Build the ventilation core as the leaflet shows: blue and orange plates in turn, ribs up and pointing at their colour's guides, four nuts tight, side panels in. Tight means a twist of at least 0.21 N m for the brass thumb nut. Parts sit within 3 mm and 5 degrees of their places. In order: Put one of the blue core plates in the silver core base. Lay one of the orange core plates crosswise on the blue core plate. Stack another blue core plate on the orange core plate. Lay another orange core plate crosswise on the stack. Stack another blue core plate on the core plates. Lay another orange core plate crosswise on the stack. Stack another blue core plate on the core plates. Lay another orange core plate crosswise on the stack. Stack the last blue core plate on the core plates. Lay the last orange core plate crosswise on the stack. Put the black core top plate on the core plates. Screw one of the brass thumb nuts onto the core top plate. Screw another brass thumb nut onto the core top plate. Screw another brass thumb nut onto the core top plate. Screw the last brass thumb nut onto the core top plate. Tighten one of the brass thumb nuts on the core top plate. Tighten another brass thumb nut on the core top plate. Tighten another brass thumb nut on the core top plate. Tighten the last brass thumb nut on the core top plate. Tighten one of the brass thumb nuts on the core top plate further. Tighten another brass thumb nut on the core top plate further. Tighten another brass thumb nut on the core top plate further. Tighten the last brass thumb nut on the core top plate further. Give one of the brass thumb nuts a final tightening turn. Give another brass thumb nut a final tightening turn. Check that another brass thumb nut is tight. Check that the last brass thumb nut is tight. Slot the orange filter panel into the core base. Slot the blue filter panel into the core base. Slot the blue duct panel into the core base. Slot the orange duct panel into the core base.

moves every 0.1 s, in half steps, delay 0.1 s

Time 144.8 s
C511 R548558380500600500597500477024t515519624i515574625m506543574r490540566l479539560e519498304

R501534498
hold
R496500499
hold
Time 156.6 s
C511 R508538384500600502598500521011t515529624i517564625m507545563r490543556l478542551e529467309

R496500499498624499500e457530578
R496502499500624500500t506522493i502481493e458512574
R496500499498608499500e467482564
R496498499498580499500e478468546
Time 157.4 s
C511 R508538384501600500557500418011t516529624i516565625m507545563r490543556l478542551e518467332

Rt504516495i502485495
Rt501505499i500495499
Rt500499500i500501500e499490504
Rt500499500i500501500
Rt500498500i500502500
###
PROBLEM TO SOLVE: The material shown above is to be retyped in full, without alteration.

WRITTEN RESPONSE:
Build the ventilation core as the leaflet shows: blue and orange plates in turn, ribs up and pointing at their colour's guides, four nuts tight, side panels in. Tight means a twist of at least 0.21 N m for the brass thumb nut. Parts sit within 3 mm and 5 degrees of their places. In order: Put one of the blue core plates in the silver core base. Lay one of the orange core plates crosswise on the blue core plate. Stack another blue core plate on the orange core plate. Lay another orange core plate crosswise on the stack. Stack another blue core plate on the core plates. Lay another orange core plate crosswise on the stack. Stack another blue core plate on the core plates. Lay another orange core plate crosswise on the stack. Stack the last blue core plate on the core plates. Lay the last orange core plate crosswise on the stack. Put the black core top plate on the core plates. Screw one of the brass thumb nuts onto the core top plate. Screw another brass thumb nut onto the core top plate. Screw another brass thumb nut onto the core top plate. Screw the last brass thumb nut onto the core top plate. Tighten one of the brass thumb nuts on the core top plate. Tighten another brass thumb nut on the core top plate. Tighten another brass thumb nut on the core top plate. Tighten the last brass thumb nut on the core top plate. Tighten one of the brass thumb nuts on the core top plate further. Tighten another brass thumb nut on the core top plate further. Tighten another brass thumb nut on the core top plate further. Tighten the last brass thumb nut on the core top plate further. Give one of the brass thumb nuts a final tightening turn. Give another brass thumb nut a final tightening turn. Check that another brass thumb nut is tight. Check that the last brass thumb nut is tight. Slot the orange filter panel into the core base. Slot the blue filter panel into the core base. Slot the blue duct panel into the core base. Slot the orange duct panel into the core base.

moves every 0.1 s, in half steps, delay 0.1 s

Time 144.8 s
C511 R548558380500600500597500477024t515519624i515574625m506543574r490540566l479539560e519498304

R501534498
hold
R496500499
hold
Time 156.6 s
C511 R508538384500600502598500521011t515529624i517564625m507545563r490543556l478542551e529467309

R496500499498624499500e457530578
R496502499500624500500t506522493i502481493e458512574
R496500499498608499500e467482564
R496498499498580499500e478468546
Time 157.4 s
C511 R508538384501600500557500418011t516529624i516565625m507545563r490543556l478542551e518467332

Rt504516495i502485495
Rt501505499i500495499
Rt500499500i500501500e499490504
Rt500499500i500501500
Rt500498500i500502500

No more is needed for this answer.